If you think your memory lapses are the result of turning 40, it's probably because you've been trained to interpret them that way.

When I was in my 20s, people called me a "ditz" or "spacey" because I'd forget things and be inattentive. This was a result of anxiety. Now that I'm 41, I rarely notice it happening and I feel I'm only getting smarter with the years.

But if I still had those dingbat moments, and had been socialized to believe the age myths (which thanks to my wonderful 67-years-young Mum, I wasn't), I'd probably think they were from turning 40 and not from being a space cadet or having ADD or whatever excuse I had back then.

It's like the 20-year-old who goes to the gym and aches the next morning thinking "it's because I had a good workout" vs. the 40-year-old who does the same and feels the same and thinks "it's because I'm getting old."
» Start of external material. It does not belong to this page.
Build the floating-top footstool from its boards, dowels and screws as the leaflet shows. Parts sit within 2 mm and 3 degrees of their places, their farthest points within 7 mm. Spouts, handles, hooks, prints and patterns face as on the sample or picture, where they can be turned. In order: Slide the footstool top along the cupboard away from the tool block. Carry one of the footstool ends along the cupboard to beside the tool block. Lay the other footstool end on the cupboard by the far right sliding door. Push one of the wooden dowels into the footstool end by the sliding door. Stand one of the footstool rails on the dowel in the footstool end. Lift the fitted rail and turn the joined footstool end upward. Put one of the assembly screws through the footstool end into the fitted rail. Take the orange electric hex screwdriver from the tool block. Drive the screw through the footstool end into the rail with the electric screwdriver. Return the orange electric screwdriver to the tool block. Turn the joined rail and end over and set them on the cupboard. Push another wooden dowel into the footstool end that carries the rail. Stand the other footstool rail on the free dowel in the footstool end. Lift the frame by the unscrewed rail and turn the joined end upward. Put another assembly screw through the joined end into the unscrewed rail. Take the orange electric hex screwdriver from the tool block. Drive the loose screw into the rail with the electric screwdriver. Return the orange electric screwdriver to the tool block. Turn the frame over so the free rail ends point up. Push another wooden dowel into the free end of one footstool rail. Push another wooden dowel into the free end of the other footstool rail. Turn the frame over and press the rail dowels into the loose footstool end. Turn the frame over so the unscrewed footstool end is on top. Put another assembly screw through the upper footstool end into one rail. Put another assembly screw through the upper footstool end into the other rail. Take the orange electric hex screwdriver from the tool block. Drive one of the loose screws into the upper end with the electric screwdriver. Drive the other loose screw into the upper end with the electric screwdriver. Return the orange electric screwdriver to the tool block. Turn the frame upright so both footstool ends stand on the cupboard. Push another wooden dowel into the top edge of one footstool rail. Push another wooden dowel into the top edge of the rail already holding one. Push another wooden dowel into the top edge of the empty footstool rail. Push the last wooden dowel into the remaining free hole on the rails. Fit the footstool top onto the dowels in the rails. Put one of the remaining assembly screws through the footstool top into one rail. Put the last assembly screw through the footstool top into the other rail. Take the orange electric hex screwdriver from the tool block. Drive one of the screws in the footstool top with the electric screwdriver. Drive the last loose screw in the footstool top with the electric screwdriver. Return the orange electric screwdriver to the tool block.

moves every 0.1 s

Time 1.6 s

When people in my age range call themselves "old," or even "middle-aged," or joke about senior moments and memory lapses and all that shit, I always just do a double take. I mean, are you serious? Because if we live to be 80 now, that means we are old for half our lives, and that just isn't logical.

If you're having serious memory lapses at 40, it's not "just normal aging!"

And the same goes for other body-mind-breakdown stuff. More often than not, stuff we assume is naturally age-related is lifestyle-related. Don't sweat it and stay away from those toxic messages in the media.
posted by xenophile at 12:44 PM on December 22, 2008 [1 favorite]


Keep up with technology -- I notice that older people who don't tend to be left behind socially, politically, educationally, etc. Can you imagine what your life would be like if you didn't know how to use the internet? So whatever the next thing is (and the thing after that, and after that, etc.), learn it and use it.